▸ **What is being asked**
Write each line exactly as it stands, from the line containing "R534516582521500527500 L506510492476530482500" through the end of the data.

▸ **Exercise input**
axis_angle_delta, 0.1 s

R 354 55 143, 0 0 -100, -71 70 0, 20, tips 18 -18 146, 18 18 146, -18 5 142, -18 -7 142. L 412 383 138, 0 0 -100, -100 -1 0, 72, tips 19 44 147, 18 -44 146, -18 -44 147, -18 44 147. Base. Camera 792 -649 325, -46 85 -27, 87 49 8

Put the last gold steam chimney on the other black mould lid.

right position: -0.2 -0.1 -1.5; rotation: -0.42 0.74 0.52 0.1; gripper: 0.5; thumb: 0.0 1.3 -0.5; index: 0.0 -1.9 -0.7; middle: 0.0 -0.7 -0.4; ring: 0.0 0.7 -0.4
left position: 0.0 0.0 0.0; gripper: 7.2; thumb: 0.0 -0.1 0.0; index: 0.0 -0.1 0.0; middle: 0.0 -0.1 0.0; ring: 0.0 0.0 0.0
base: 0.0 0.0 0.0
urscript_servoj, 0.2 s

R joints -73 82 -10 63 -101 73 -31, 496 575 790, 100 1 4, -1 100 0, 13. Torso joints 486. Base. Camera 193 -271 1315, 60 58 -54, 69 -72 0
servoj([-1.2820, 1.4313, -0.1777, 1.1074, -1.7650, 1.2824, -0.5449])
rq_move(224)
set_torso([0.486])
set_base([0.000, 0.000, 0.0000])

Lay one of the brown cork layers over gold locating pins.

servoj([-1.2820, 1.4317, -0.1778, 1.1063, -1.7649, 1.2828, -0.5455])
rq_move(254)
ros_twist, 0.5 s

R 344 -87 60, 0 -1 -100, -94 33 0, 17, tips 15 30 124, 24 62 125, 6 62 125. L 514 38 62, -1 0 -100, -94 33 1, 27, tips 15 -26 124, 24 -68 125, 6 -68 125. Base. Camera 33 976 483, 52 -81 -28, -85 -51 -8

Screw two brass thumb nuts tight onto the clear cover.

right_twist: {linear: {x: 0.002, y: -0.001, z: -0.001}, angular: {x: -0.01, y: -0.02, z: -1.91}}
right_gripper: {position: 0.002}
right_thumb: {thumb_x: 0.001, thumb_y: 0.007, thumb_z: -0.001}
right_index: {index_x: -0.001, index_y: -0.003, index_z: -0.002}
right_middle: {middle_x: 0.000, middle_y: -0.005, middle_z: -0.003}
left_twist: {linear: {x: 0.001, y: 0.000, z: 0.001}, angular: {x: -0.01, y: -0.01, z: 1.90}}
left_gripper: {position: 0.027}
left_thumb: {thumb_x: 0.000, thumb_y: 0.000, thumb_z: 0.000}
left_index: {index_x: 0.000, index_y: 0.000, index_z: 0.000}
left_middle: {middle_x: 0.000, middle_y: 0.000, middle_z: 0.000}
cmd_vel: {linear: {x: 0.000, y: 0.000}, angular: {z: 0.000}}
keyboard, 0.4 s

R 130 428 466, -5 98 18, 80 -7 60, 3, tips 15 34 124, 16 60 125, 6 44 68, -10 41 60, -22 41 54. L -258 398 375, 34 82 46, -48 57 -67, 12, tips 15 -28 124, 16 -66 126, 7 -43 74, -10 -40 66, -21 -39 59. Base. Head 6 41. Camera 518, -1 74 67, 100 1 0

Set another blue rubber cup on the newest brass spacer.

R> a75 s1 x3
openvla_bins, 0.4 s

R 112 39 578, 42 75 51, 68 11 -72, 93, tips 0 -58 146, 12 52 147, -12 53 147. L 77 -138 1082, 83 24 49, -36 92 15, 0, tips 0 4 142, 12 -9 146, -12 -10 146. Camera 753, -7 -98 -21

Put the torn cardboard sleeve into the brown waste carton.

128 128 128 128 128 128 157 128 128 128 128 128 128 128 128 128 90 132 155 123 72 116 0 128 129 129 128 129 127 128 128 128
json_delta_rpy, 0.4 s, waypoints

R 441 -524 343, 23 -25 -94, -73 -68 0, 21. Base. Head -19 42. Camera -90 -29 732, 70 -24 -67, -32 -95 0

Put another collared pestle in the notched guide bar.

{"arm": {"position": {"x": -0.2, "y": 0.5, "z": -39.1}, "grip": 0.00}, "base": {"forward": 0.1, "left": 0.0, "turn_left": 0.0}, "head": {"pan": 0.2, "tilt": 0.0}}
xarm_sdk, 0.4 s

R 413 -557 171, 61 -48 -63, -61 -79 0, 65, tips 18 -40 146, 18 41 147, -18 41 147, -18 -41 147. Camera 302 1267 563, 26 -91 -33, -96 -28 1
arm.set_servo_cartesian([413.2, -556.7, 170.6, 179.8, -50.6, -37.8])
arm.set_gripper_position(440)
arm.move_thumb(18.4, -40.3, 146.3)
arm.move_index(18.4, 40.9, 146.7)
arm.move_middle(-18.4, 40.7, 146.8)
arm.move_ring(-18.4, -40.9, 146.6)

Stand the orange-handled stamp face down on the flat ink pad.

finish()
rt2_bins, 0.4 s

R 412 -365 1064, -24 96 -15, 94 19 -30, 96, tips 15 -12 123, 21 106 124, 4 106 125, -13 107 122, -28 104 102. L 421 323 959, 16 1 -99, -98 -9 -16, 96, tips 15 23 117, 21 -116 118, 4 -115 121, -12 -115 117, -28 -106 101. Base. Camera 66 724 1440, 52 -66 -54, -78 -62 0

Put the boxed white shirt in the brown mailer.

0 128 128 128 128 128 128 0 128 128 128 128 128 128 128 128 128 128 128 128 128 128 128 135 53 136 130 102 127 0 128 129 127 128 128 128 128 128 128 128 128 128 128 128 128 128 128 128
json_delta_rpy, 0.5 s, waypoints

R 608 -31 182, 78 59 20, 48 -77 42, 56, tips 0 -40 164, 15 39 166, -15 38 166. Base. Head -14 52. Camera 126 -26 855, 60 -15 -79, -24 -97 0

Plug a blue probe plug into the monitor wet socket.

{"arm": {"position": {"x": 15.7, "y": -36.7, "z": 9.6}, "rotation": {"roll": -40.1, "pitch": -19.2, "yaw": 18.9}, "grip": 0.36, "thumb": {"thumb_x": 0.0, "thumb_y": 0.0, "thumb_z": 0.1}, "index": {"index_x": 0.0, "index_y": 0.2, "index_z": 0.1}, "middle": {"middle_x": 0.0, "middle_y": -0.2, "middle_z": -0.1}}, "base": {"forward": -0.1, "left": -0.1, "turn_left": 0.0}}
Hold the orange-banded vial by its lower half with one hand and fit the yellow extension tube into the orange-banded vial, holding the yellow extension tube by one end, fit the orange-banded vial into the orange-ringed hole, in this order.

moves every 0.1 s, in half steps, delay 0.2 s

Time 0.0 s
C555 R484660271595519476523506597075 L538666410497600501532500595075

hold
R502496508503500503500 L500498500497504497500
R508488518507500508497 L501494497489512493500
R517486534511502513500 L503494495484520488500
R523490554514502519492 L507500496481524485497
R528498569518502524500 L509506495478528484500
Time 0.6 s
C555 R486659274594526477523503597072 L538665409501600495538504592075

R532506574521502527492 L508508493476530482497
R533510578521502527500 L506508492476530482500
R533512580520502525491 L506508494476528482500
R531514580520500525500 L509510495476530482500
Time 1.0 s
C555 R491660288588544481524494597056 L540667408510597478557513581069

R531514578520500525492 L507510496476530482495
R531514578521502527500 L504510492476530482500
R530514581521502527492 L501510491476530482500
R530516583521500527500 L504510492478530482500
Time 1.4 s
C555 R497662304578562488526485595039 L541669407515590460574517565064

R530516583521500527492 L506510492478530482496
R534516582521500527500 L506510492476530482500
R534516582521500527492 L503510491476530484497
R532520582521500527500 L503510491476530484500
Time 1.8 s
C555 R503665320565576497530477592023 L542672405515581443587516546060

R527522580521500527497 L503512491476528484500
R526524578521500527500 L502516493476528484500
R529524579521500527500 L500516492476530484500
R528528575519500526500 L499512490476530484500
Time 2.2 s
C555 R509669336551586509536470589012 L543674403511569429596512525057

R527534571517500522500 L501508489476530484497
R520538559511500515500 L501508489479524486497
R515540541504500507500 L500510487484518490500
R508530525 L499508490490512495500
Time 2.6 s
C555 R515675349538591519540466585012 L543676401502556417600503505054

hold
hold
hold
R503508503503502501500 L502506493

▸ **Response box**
R534516582521500527500 L506510492476530482500
R534516582521500527492 L503510491476530484497
R532520582521500527500 L503510491476530484500
Time 1.8 s
C555 R503665320565576497530477592023 L542672405515581443587516546060

R527522580521500527497 L503512491476528484500
R526524578521500527500 L502516493476528484500
R529524579521500527500 L500516492476530484500
R528528575519500526500 L499512490476530484500
Time 2.2 s
C555 R509669336551586509536470589012 L543674403511569429596512525057

R527534571517500522500 L501508489476530484497
R520538559511500515500 L501508489479524486497
R515540541504500507500 L500510487484518490500
R508530525 L499508490490512495500
Time 2.6 s
C555 R515675349538591519540466585012 L543676401502556417600503505054

hold
hold
hold
R503508503503502501500 L502506493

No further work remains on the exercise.